The model used in this paper involves treating the behaviour of agents in changing institutional frameworks as endogenous. It exploits the metaphors of supply and demand. Demand for change arises when current intuitions leave some benefits uncaptured – i.e the relative real rise in a production factor will lead to a rise in the demand for property rights in that factor to be better defined. [287] The supply of institutional change relies on the flexibility of the political order. The expected net benefit to elite decision makes matters a great deal in defining supply.

III

Early 19th C Thailand was largely a subsistence rice economy but intra-Asian trade was significant. The volume of trade increased though the early 19th C but a major increase occurred in 1855 with the Bowring Treaty with Great Britain and similar treaties with other Western Powers and Japan which established free trade and the exemption of foreign powers from domestic law. The reduction in tariffs reduced central revenue [288] and gave the state an incentive to overhaul its system of public administration. An incentive to bring the Western Powers under domestic control created the impetus for a modern legal system.

Rice exports grew 4.43% by volume and 5.64% by value from 1864 to 1910. The cost of imports did not increase as much and the terms of trade moved in favour of rice. In the same period real wages measured in rice declined by 1.35% per year from 1850 to 1914 (0.7% from 1864 to 1914). This created weaker incentives for well defined property rights in man and stronger incentives for well defined property rights in land.

IV

The paper outlines what property rights in man were like in early 180s Thailand. Thai Society was divided into five categories: the Monarch, members of the royal family, the nobility, commoners and slaves.

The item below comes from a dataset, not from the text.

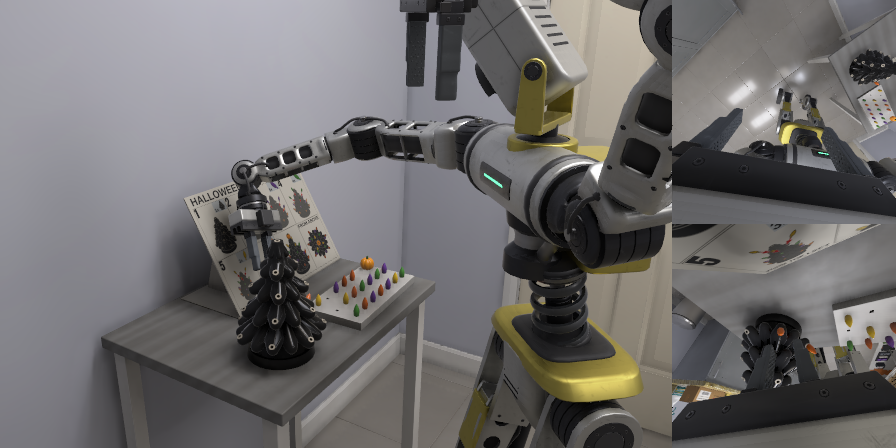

[289] Nobles had direct control of the commoners, known as phrai. Phrai were split into three groups who owed different amounts of corvée.

  1. phrai luang who owed 6 months of labour a year to the monarch or 18-24 baht
  2. phrai som who owed 2 months a year to their noble an 1 month per year to the monarch or 6 baht
  3. phrai suai who were obligated to work for 8 days for the monarch or pay 1.5 baht.

There were seven categories of slave, but under two broad headings, war slaves and debt slaves. As there were no well defined property rights in land, people often acted as collateral on loans.

In contrast to property rights in man, property rights in land well less well defined. In theory all land belonged to the king, but in practice land could be used privately so long as no damage was done to it (a usufruct property regime), or not left unattended for a long period of time.

[290] V

The evolution of property rights in Thailand occurred in the context of commercialisation, a struggle for control of manpower between king and nobles, and the centralisation of power in Bangkok. Migration to Bangkok increased the number of wage labourers, commercialisation made payment in money easier and the king could rely on wage labourers rather than serfs for labour. By accepting monetary payment for corvée obligations the king could undercut the nobles and increase his relative power. Competition between noble and monarch reduced the corvée obligations to stop peasants fleeing their onerous workloads. [292]To modernise the state under Chulalongkorn (1868-1910) a head tax replaced the corvée obligation’s nonmilatary role and a conscripted army allowed the king to maintain an army as required.

Parallel to the dismantling of corvée is the abolition of slavery. To undercut the nobility’s power further it was in the king’s interest to reduce the practice of slavery – nobles used slaves extensively as they were both collateral and the spoils of war. [294] In 1868 an edict was issued which meant that the wife’s consent was required to sell her or her children. A gradual reduction in the price of slaves was decreed in 1874, so that all slave children would be freed by 21 – in 1890 this was extended to all slaves and in 1905 slavery was abolished. The price of slaves was to be reduced by 4 baht per month until freedom occurred. [295] This gradual method stopped and large fiscal strain on the state from occurring and reduced opposition from slave owners.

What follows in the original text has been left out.